We propose the use of point trackings due to the lack of 3D spatial information in RGB space. Directly applying rigidity losses in RGB space is suboptimal. For instance, in a video of a race car moving from a distance toward the camera, the object’s size in the RGB frame increases from a small region of pixels to a large portion of the image. Applying rigidity loss directly to these pixel regions fails to preserve the object’s shape and may even cause undesirable shrinkage. To address this, we introduce 3D point tracking as a prior to overcome this limitation.
Our ablation study in Figure 6(i) of the manuscript partially illustrates this issue, showing that training solely on RGB pixel differences does not achieve the desired 3D consistency. We agree that applying similar physical constraints directly in RGB space is a promising direction, provided that alternative methods can be developed to extract 3D information from RGB videos efficiently. We look forward to exploring such approaches in future work.
Q2 How does the method generalize to longer or more complex videos with multiple moving objects or occlusions?

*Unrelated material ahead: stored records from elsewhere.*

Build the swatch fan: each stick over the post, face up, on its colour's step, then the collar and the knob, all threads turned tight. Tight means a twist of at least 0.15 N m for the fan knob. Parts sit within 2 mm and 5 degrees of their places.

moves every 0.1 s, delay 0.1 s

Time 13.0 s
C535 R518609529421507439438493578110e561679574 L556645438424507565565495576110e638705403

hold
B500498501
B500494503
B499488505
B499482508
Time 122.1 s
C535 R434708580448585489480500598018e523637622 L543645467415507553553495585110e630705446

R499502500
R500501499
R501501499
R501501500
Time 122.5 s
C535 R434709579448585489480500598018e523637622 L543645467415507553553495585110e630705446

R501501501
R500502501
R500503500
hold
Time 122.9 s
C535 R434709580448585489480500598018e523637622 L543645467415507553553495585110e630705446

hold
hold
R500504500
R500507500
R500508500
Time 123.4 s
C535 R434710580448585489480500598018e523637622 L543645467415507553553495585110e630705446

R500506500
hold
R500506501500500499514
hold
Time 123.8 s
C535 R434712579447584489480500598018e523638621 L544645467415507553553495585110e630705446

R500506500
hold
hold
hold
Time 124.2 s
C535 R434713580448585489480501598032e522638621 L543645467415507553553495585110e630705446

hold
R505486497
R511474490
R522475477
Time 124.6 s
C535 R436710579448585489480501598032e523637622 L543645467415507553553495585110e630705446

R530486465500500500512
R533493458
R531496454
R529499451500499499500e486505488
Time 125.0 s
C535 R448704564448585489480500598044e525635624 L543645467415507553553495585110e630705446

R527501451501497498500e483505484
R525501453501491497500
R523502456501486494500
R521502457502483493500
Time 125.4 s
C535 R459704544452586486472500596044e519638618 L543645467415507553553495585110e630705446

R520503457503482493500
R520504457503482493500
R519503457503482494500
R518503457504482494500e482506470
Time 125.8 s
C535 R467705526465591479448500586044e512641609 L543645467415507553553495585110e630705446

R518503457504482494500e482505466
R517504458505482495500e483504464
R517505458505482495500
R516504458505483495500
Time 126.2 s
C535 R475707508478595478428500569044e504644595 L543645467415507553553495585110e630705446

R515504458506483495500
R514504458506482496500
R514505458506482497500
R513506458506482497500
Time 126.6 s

The length of the generated video is constrained by the clip lengths in the training data. It can be generalized to predicting longer videos by scaling up the dataset. In our current training pipeline, we track foreground objects in the first frame and use point tracking to determine their 3D positions across time, accounting for possible interactions and occlusions between them. This added point modality enables our model to resolve multiple moving objects (see ‘Aston Martin’ example at 2’06’’ of the supplementary video) and handle contact-rich, multi-object scenarios with occlusion (see our task-oriented video examples). Even when an object is only partially visible or absent in the first frame, our model can still effectively handle it using the RGB modality. (For example, in the ‘tennis player’ case at 4’37’’, the player’s arm is not fully visible in the first frame, yet our model correctly infers its motion.)
To extend our approach to longer videos, more complex scenes and object interactions, we plan to scale up the training data with richer scene compositions and more accurate, higher-resolution 3D tracking.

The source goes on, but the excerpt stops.